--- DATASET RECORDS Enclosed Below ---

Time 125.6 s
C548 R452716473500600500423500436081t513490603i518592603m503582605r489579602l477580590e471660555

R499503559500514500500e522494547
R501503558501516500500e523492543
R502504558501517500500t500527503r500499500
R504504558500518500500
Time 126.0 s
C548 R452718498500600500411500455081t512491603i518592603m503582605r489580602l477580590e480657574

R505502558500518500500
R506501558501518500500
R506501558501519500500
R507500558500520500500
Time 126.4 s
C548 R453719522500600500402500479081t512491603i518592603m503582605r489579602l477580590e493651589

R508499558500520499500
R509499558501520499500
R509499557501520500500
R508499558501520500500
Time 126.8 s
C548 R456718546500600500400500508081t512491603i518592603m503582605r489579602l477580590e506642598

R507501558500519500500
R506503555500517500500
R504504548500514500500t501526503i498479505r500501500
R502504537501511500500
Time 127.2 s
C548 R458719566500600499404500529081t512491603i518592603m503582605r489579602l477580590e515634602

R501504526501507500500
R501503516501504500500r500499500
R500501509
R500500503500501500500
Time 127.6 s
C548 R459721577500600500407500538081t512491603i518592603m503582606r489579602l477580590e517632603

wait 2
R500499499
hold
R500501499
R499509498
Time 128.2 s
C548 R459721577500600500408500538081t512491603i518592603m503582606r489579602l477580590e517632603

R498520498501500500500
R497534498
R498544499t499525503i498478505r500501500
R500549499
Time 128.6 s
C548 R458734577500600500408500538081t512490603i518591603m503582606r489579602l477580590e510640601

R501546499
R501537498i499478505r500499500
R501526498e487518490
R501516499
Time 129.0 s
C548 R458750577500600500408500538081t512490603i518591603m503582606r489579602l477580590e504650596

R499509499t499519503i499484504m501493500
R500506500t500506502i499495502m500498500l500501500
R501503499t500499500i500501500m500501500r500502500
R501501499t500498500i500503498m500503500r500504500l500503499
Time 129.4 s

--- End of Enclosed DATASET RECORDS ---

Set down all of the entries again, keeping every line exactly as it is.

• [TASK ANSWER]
Time 125.6 s
C548 R452716473500600500423500436081t513490603i518592603m503582605r489579602l477580590e471660555

R499503559500514500500e522494547
R501503558501516500500e523492543
R502504558501517500500t500527503r500499500
R504504558500518500500
Time 126.0 s
C548 R452718498500600500411500455081t512491603i518592603m503582605r489580602l477580590e480657574

R505502558500518500500
R506501558501518500500
R506501558501519500500
R507500558500520500500
Time 126.4 s
C548 R453719522500600500402500479081t512491603i518592603m503582605r489579602l477580590e493651589

R508499558500520499500
R509499558501520499500
R509499557501520500500
R508499558501520500500
Time 126.8 s
C548 R456718546500600500400500508081t512491603i518592603m503582605r489579602l477580590e506642598

R507501558500519500500
R506503555500517500500
R504504548500514500500t501526503i498479505r500501500
R502504537501511500500
Time 127.2 s
C548 R458719566500600499404500529081t512491603i518592603m503582605r489579602l477580590e515634602

R501504526501507500500
R501503516501504500500r500499500
R500501509
R500500503500501500500
Time 127.6 s
C548 R459721577500600500407500538081t512491603i518592603m503582606r489579602l477580590e517632603

wait 2
R500499499
hold
R500501499
R499509498
Time 128.2 s
C548 R459721577500600500408500538081t512491603i518592603m503582606r489579602l477580590e517632603

R498520498501500500500
R497534498
R498544499t499525503i498478505r500501500
R500549499
Time 128.6 s
C548 R458734577500600500408500538081t512490603i518591603m503582606r489579602l477580590e510640601

R501546499
R501537498i499478505r500499500
R501526498e487518490
R501516499
Time 129.0 s
C548 R458750577500600500408500538081t512490603i518591603m503582606r489579602l477580590e504650596

R499509499t499519503i499484504m501493500
R500506500t500506502i499495502m500498500l500501500
R501503499t500499500i500501500m500501500r500502500
R501501499t500498500i500503498m500503500r500504500l500503499
Time 129.4 s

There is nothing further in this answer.